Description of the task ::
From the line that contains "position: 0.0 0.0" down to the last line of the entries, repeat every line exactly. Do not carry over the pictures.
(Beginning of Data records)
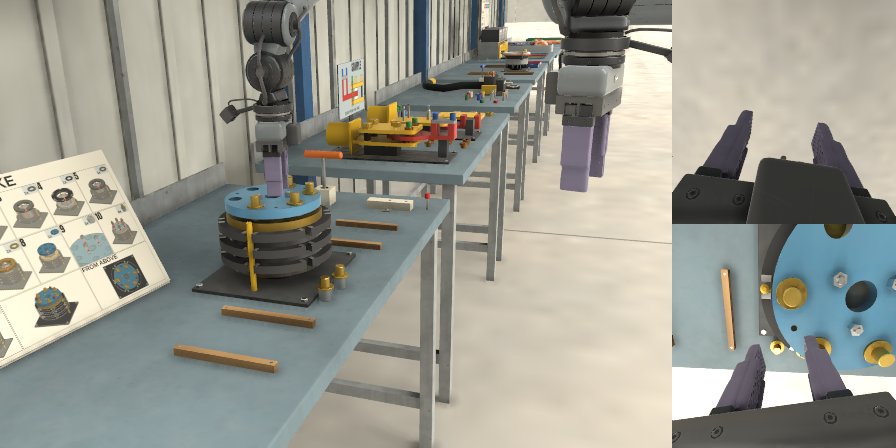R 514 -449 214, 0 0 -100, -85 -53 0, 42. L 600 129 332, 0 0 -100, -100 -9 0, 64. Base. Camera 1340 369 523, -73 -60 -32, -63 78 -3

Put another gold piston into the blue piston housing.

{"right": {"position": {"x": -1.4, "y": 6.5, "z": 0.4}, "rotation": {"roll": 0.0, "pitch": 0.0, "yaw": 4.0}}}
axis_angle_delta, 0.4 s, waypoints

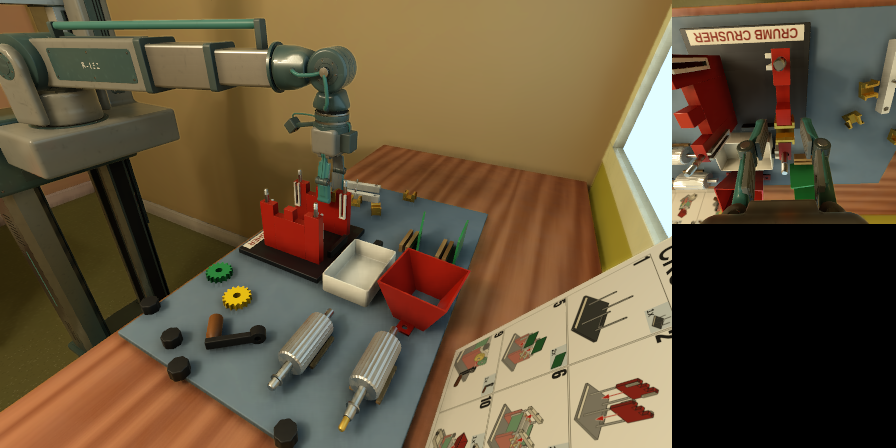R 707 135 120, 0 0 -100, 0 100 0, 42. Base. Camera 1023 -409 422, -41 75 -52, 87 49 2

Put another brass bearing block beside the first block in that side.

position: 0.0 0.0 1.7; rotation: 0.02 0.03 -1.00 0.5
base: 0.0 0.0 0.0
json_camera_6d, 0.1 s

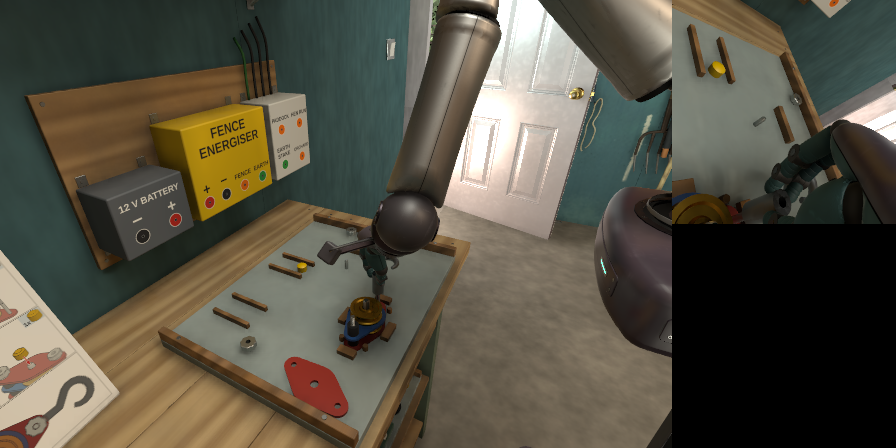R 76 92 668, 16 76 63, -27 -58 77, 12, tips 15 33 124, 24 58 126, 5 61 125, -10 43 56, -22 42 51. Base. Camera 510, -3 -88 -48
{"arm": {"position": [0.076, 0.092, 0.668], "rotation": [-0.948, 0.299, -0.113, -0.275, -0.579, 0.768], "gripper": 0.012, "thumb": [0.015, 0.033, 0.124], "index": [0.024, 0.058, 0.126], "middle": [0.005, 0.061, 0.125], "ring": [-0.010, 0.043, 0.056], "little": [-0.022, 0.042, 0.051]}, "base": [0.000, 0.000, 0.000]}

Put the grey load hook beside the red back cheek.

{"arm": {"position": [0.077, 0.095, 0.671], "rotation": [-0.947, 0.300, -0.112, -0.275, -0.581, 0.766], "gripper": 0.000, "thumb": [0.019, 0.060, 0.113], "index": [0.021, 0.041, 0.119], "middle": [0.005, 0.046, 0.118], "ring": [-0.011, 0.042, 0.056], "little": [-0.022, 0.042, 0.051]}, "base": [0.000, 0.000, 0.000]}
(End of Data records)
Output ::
position: 0.0 0.0 1.7; rotation: 0.02 0.03 -1.00 0.5
base: 0.0 0.0 0.0
json_camera_6d, 0.1 s

R 76 92 668, 16 76 63, -27 -58 77, 12, tips 15 33 124, 24 58 126, 5 61 125, -10 43 56, -22 42 51. Base. Camera 510, -3 -88 -48
{"arm": {"position": [0.076, 0.092, 0.668], "rotation": [-0.948, 0.299, -0.113, -0.275, -0.579, 0.768], "gripper": 0.012, "thumb": [0.015, 0.033, 0.124], "index": [0.024, 0.058, 0.126], "middle": [0.005, 0.061, 0.125], "ring": [-0.010, 0.043, 0.056], "little": [-0.022, 0.042, 0.051]}, "base": [0.000, 0.000, 0.000]}

Put the grey load hook beside the red back cheek.

{"arm": {"position": [0.077, 0.095, 0.671], "rotation": [-0.947, 0.300, -0.112, -0.275, -0.581, 0.766], "gripper": 0.000, "thumb": [0.019, 0.060, 0.113], "index": [0.021, 0.041, 0.119], "middle": [0.005, 0.046, 0.118], "ring": [-0.011, 0.042, 0.056], "little": [-0.022, 0.042, 0.051]}, "base": [0.000, 0.000, 0.000]}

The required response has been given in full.